让我们开始考虑这个程序是如何工作的。它应该接收一个 new_password 的 URL 参数来为用户设置新密码。它会解析 URL 参数以获取 new_password 和 csrf_token。然后，它会验证 CSRF 令牌并执行 POST 请求以更改用户的密码。

This program has multiple issues. First, it contains several revealing developer comments 1 . It points out that the request to change the user’s password is initiated by a GET request, and both the user’s new password and CSRF token are communicated in the URL. Transmitting secrets in URLs is bad practice because they may be made available to browser histories, browser extensions, and traffic analytics providers. This creates the possibility of attackers stealing these secrets. Next, another development comment points out that the user’s current password isn’t needed to change to a new password! A third revealing comment points out to the attacker that the CSRF referer check functionality is incomplete 4 .

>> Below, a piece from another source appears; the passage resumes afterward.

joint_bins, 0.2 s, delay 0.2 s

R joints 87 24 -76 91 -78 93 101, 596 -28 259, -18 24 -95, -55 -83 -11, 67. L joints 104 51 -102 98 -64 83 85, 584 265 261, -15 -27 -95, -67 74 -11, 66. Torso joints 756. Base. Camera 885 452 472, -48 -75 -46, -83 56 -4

该程序存在多个问题。首先，它包含多个暴露开发者注释的部分。1.它指出更改用户密码的请求是通过 GET 请求发起的，并且用户的新密码和 CSRF 令牌都在 URL 中进行通信。在 URL 中传输密钥是不好的做法，因为它们可能会被浏览器历史记录、浏览器扩展和流量分析提供者公开。这会导致攻击者窃取这些秘密的可能性。其次，另一个开发注释指出，不需要用户当前的密码就可以更改新密码！第三个显露性评论指出，CSRF referrer 检查功能不完整。

You can see for yourself that the program employs two types of CSRF protection, both of which are incomplete. The referer check function checks only if the referer is present, not whether the referer URL is from a legitimate site 3 . Next, the site implements incomplete CSRF token validation. It checks that the CSRF token is valid only if the csrf_token parameter is provided in the URL 2 . Attackers will be able to execute the CSRF to change users’ passwords by simply providing them with a URL that doesn’t have the csrf_token parameter, or contains a blank csrf_token , as in these examples:

你可以自己看到这个程序使用了两种 CSRF 保护，但它们都不完整。Referer 检查函数只检查 Referer 是否存在，而不检查 Referer URL 是否来自合法站点 3。此外，该站点实现的 CSRF 令牌验证也不完整。它只会检查 CSRF 令牌是否有效，仅当 URL 中提供了 csrf_token 参数时才会进行检查 2。攻击者可以通过提供没有 csrf_token 参数或包含空白 csrf_token 的 URL 来执行 CSRF，从而更改用户密码，例如：

https://example.com/change_password?new_password=abc&csrf_token=
https://example.com/change_password?new_password=abc

Code review is an effective way of finding vulnerabilities, so if you can extract source code at any point during your hacking process, dive into the source code and see what you can find. Manual code review can be time-consuming. Using static analysis security testing (SAST) tools is a great way to automate the process. Many open source and commercial SAST tools with different capabilities exist, so if you are interested in code analysis and participating in many source code programs, you might want to look into using a SAST tool that you like.

代码审查是找到漏洞的有效方式，因此，如果您在黑客过程中的任何时候可以提取源代码，请深入研究源代码，并查找您可以找到的内容。手动代码审查可能会花费很长时间。使用静态分析安全测试（SAST）工具是自动化过程的好方法。存在许多具有不同能力的开源和商业 SAST 工具，因此，如果您对代码分析感兴趣并参与许多源代码项目，则可能希望考虑使用您喜欢的 SAST 工具。